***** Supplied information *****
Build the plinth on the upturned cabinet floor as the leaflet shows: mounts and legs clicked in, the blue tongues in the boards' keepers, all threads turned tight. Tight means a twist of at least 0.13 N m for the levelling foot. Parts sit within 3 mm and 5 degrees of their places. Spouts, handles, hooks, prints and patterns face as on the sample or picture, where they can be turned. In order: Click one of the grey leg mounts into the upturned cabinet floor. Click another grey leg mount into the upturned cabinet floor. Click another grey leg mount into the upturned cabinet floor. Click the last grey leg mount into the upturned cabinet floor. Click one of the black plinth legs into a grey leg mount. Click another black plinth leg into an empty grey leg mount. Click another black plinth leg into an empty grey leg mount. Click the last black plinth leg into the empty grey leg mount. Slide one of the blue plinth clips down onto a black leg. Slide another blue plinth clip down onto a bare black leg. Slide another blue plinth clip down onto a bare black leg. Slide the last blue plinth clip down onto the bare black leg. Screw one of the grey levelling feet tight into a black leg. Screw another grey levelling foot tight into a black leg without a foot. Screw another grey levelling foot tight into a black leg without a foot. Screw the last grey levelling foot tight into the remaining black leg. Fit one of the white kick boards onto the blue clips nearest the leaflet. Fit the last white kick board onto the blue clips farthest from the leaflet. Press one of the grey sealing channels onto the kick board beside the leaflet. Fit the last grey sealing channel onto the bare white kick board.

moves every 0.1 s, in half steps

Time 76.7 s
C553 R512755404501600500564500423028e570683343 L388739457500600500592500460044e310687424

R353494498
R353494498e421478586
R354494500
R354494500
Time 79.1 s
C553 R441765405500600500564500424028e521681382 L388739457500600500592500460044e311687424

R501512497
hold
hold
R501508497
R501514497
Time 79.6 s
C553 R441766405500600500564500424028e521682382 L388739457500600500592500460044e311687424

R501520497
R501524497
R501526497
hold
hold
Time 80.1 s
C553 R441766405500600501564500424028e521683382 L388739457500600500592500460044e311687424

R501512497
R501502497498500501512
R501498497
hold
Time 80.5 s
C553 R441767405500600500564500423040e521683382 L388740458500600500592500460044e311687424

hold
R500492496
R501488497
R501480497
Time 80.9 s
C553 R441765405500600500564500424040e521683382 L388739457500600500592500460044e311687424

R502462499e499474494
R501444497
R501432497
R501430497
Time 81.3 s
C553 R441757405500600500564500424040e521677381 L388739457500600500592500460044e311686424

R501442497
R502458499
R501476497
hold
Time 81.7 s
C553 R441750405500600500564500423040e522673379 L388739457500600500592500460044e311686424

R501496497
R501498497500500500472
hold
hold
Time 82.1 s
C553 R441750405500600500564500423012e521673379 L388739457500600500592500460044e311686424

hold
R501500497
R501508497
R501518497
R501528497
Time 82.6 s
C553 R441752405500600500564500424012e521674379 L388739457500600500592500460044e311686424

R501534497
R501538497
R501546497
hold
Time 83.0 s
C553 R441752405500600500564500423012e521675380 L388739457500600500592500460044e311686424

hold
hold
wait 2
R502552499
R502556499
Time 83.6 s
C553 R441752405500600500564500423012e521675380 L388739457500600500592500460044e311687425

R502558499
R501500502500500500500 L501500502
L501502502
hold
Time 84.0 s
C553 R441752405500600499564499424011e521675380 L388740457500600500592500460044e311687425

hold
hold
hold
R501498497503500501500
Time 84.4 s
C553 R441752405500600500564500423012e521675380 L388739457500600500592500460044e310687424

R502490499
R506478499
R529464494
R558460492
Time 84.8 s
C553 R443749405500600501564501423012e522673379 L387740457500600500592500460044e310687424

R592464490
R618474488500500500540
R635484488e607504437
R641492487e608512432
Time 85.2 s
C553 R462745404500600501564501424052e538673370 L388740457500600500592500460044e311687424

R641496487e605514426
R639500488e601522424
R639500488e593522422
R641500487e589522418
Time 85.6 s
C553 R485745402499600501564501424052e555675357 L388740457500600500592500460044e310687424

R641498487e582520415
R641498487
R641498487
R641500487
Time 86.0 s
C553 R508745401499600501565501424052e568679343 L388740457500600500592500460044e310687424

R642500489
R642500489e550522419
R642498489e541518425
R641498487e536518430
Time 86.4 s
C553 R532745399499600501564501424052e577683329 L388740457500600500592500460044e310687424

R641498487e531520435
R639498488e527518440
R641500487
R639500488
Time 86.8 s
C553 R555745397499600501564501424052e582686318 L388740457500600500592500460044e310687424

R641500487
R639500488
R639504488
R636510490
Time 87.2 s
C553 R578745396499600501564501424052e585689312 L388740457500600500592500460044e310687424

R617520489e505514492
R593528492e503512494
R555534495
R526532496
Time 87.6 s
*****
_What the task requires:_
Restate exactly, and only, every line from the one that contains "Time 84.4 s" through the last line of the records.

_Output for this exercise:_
Time 84.4 s
C553 R441752405500600500564500423012e521675380 L388739457500600500592500460044e310687424

R502490499
R506478499
R529464494
R558460492
Time 84.8 s
C553 R443749405500600501564501423012e522673379 L387740457500600500592500460044e310687424

R592464490
R618474488500500500540
R635484488e607504437
R641492487e608512432
Time 85.2 s
C553 R462745404500600501564501424052e538673370 L388740457500600500592500460044e311687424

R641496487e605514426
R639500488e601522424
R639500488e593522422
R641500487e589522418
Time 85.6 s
C553 R485745402499600501564501424052e555675357 L388740457500600500592500460044e310687424

R641498487e582520415
R641498487
R641498487
R641500487
Time 86.0 s
C553 R508745401499600501565501424052e568679343 L388740457500600500592500460044e310687424

R642500489
R642500489e550522419
R642498489e541518425
R641498487e536518430
Time 86.4 s
C553 R532745399499600501564501424052e577683329 L388740457500600500592500460044e310687424

R641498487e531520435
R639498488e527518440
R641500487
R639500488
Time 86.8 s
C553 R555745397499600501564501424052e582686318 L388740457500600500592500460044e310687424

R641500487
R639500488
R639504488
R636510490
Time 87.2 s
C553 R578745396499600501564501424052e585689312 L388740457500600500592500460044e310687424

R617520489e505514492
R593528492e503512494
R555534495
R526532496
Time 87.6 s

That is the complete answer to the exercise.